Vendor tax due diligence in France: prepare a business sale before buyers arrive
Vendor due diligence (VDD) is a seller-led tax and accounting review conducted before any buyer enters the data room. In a French business sale, it protects the sale price, limits the scope of representations and warranties (garantie d'actif et de passif), and keeps the seller in control of the financial narrative.
Expert note: This article was written by our chartered accountancy firm. Information is current as of 2026. For a personalised review of your situation, contact us.
When a professional buyer enters a data room, their first move is to identify the risks they can convert into price chips or stronger warranty terms. A tax risk discovered after the letter of intent (LOI) belongs to the buyer's narrative. A tax risk identified, corrected and documented before the data room opens belongs to the seller's narrative.
Vendor due diligence (VDD) is the seller-led process that makes this distinction matter. It is commissioned and paid for by the seller, before any buyer mandates their own advisers. The output is a structured view of the company's tax and accounting position — risks acknowledged, corrections made, positions defended — placed in the data room so that the buyer's team does not have to reconstruct it from scratch, or worse, reconstruct it more aggressively than reality warrants.
In short: vendor tax due diligence reviews the seller's French tax risks — VAT, corporate tax (IS), payroll and social charges, local taxes (CFE/CVAE), tax credits, management fees and shareholder taxation — before any buyer prices them. It distinguishes between what can be corrected, what must be documented, and what needs a clear legal position. The goal is to reduce price décotes (valuation haircuts) and limit the scope of the garantie d'actif et de passif (representations and warranties, or "R&W") negotiated at closing.
What is a vendor due diligence and why does the seller pay for it?#
In a standard French M&A process, the buyer's tax team will review the target company's tax returns, FEC files (the mandatory French audit trail for accounting data), payroll filings (DSN), contracts and intercompany arrangements. They will do so with an objective: find risks that support a lower price or a broader indemnity package.

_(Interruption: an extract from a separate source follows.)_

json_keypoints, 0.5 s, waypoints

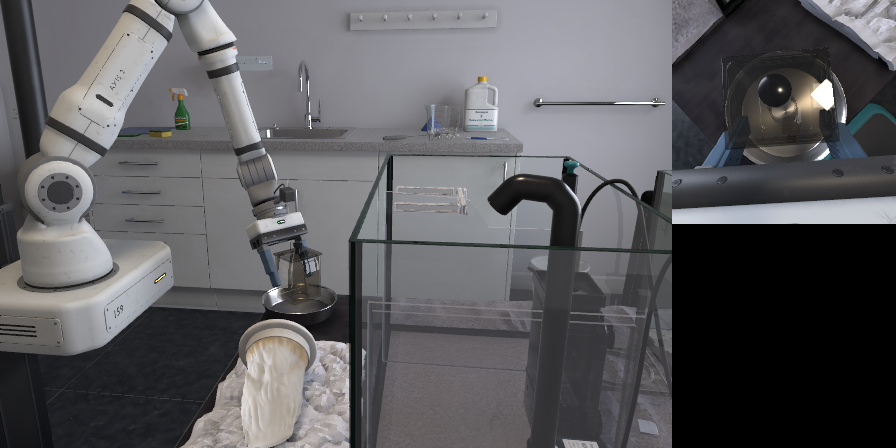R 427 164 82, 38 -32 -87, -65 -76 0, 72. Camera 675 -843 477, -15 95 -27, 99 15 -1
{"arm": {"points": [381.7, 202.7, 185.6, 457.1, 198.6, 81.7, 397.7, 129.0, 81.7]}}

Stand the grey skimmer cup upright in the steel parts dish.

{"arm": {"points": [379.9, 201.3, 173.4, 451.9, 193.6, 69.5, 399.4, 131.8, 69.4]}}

Vendor due diligence reverses the information asymmetry. The seller's adviser — a French chartered accountant (expert-comptable), tax lawyer or M&A counsel — runs the same review first. The deliverable is a vendor memo placed in the data room alongside the underlying evidence. A well-run VDD achieves three things: it surfaces issues the seller can correct before the process starts; it frames issues that cannot be corrected with the seller's own interpretation; and it signals to buyers that the management team knows their business, which builds deal confidence.
This is structurally different from a buyer's acquisition audit, which searches for risks to justify price adjustment or warranty coverage. See our related article on acquisition audits in France and on accounting red flags in the first three weeks of due diligence.
VDD vs buyer due diligence: key differences#
| Criterion | Vendor due diligence | Buyer acquisition audit |
|---|---|---|
| Who leads it? | Seller and seller's adviser | Buyer and buyer's adviser |
| Who pays? | Seller | Buyer |
| Timing | Before the LOI or data room | After the LOI, during exclusivity |
| Objective | Identify, correct, document, narrate | Identify risks, price adjustments, expand R&W |
| Output | Vendor memo in the data room | Confidential report for the buyer |
| Risk narrative | Seller controls the first reading | Buyer constructs their own qualification |
| Impact on R&W | Can reduce scope of garantie d'actif et de passif on disclosed items | Feeds specific indemnity clauses |
Which French tax areas should a seller review before the LOI?#
A professional buyer reviews the full range of French tax and social obligations, typically covering the three to five most recent financial years still open to reassessment. Here are the main areas and the seller actions that reduce deal risk.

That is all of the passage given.